Children's Literature
Gloria Whelan's historical fiction book, The Impossible Journey, tells about a family living during the Russian Revolution. This book highlights the family's struggles with the Communist party in St. Petersburg in 1934. The mother and father of this family are arrested for betraying Stalin after the death of Kirov's murder, leaving Marya and Georgi, their two children, with their next-door neighbors when they are sentenced to prison. Marya and Georgi make an impossible journey to Siberia to find their mother—they run away with only a handful of food and money to avoid being sent to an orphanage. On the journey to Siberia, they encounter a doctor who is working for the government and allows the children to use his family's passport to board a train for Siberia. When they leave the train, the children have a hike of more than one thousand miles. The Samoyed tribe helps the children with yet another part of their impossible journey. Read this fascinating book to find out if the children succeed in their long journey through many different lands to reach Siberia. Like good historical fiction, author Whelan shows readers how people lived during the time of the Russian Revolution. It opened up a new door of learning for me about the Russian Revolution, such as the condition of the prison camps in Siberia. I found it a captivating book that I could not put down. 2003, HarperCollins Publisher,
— Lindsay Myers <%ISBN%>0066238110
KLIATT
To quote from the review of the hardcover in KLIATT, January 2003: Rather unsophisticated younger YAs in the 10- to 13-year-old range, who like historical fiction and improbable adventures, are the audience for this novel—the cover art is reflective of this lack of sophistication. The setting is Stalin-era Russia in the 1930s. When their liberal parents are arrested and sent to Siberia, Marya and her little brother Georgi are left with neighbors who don't really want them, so Marya (at 13) decides to travel across Russia to join their mother in Siberia.
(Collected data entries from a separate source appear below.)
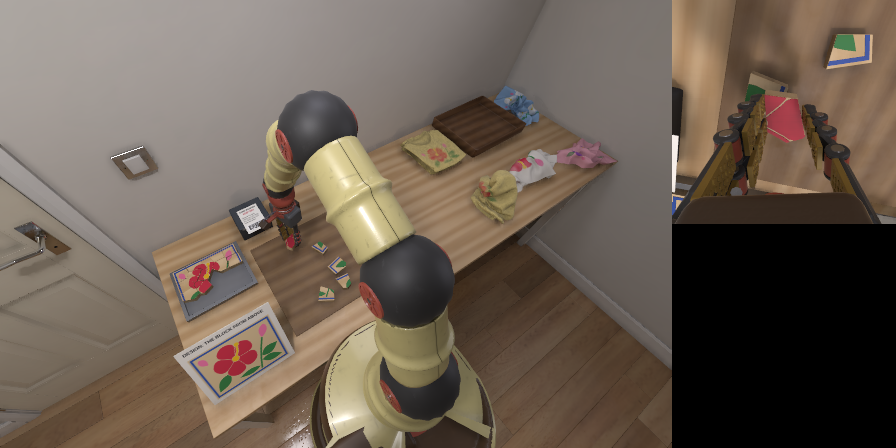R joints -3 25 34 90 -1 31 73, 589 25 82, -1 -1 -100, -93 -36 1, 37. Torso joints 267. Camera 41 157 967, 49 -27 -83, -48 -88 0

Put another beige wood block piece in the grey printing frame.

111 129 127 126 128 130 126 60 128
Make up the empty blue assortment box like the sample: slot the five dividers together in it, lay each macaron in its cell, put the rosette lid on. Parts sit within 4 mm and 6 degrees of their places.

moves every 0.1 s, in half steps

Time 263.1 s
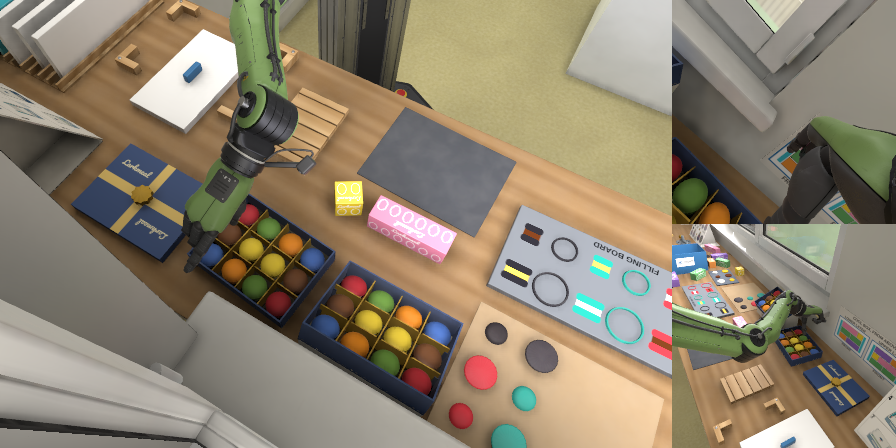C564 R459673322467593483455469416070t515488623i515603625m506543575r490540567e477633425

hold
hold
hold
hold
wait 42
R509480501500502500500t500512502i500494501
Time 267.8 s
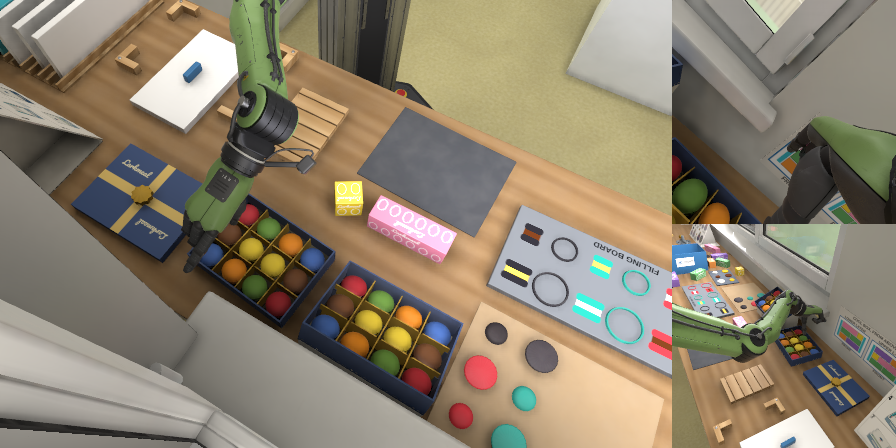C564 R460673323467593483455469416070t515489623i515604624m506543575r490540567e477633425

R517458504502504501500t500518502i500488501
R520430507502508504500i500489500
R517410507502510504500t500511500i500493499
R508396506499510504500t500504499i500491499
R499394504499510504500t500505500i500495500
First they must journey by train for days, and then they face a 1000-mile trek along a major river to the Siberian village where their mother lives in exile. (Their father is in a prison camp, and they don't know where he is.) The journey is the story, essentially, and it is filled with numerous adventures, from attacks by bears and mosquitoes to threats from greedy people and bureaucrats, but above all with resourcefulness on the part of the children (Georgi is only eight years old), and the kindness of strangers—especially the nomadic Samoyed people who herd reindeer in Siberia. These folks take in the children and deliver them safely to their mother, riding the reindeer the final part of the journey. Whelan has done her research and the details of the time and place seem quite real—but readers do have to suspend their disbelief a bit at the improbable elements in the plot. (A companion to Angel on the Square). KLIATT Codes: J—Recommended for junior high school students. 2003, HarperTrophy, 248p., Ages 12 to 15.
—Claire Rosser
School Library Journal
Gr 5-8-A story of a remarkable 13-year-old girl in an extraordinary situation. In Leningrad, in 1934, Marya sets out to find her parents, former aristocrats and therefore considered enemies of the state, who have been sent to Siberia as political prisoners. The spirited and resourceful girl learns that her mother is in Dudinka, a thousand miles from the closest railway station. Marya obtains a few rubles selling her paintings (like Kobe in Homeless Bird [HarperCollins, 2000], Marya's creativity helps sustain her) and buys tickets for herself and her younger brother. At the railway station, the children begin their trek, finding their way by following a river. Some strangers help them; others conspire to report them to the authorities for placement in an orphanage. A tribe of reindeer-herding Samoyeds helps the children to their final stop, where they are reunited with their mother. Papa, who had been sent to a coal-mining camp in Siberia, eventually joins them, but is so ill that he dies at the first signs of spring. Life under Stalin as seen through the eyes of Marya is accessible, well researched, and culturally insightful. Lyrical prose conveys both a strong sense of place and the tremendous love that compels the protagonist to find her parents. Once again, Whelan successfully explores territory less traveled in books for young people.-Connie Tyrrell Burns, Mahoney Middle School, South Portland, ME Copyright 2003 Cahners Business Information.
Kirkus Reviews
The year is 1934, and Stalin has begun his own reign of terror, rounding up political dissidents under the slightest pretext. When Marya and Georgi’s parents are taken by the NKVD, they find themselves alone in Leningrad with no support beyond a couple of greedy neighbors. Their mother is relocated to Siberia, their father to a gulag; despite the thousands of miles between them, the children, 13 and 7, respectively, set out alone to join their mother. Whelan, returning to Russia after Angel on the Square (2001) (whose young protagonist is Marya and Georgi’s mother), paints a picture of a country where all live in fear and propaganda has taken over school curricula. The children navigate this perilous terrain with the help of some few good souls and heaps of luck. Chief among these heaps of luck is the convenient group of Samoyeds who befriend the children and take them north on reindeer back; this provides both a charming interlude and a credibility-stretching piece of narrative strategy, turning their improbable journey into a truly impossible one. Marya’s first-person narration effectively conveys the frustration of an older sibling desperately trying to keep a much younger one in line, but otherwise displays a degree of detachment that renders her more a reporter than an actor. Regrettably enough, the Soviet believers exist only as types, making for an unsubtle delineation between good and evil: "Comrade Tikonov stared coldly at me. . . . She gave a cruel laugh." Like its predecessor, this offering takes 21st-century American readers back to a time and place largely ignored in children’s literature; it is a pity that this time and place are not made more immediate and vivid. (Fiction.9-13)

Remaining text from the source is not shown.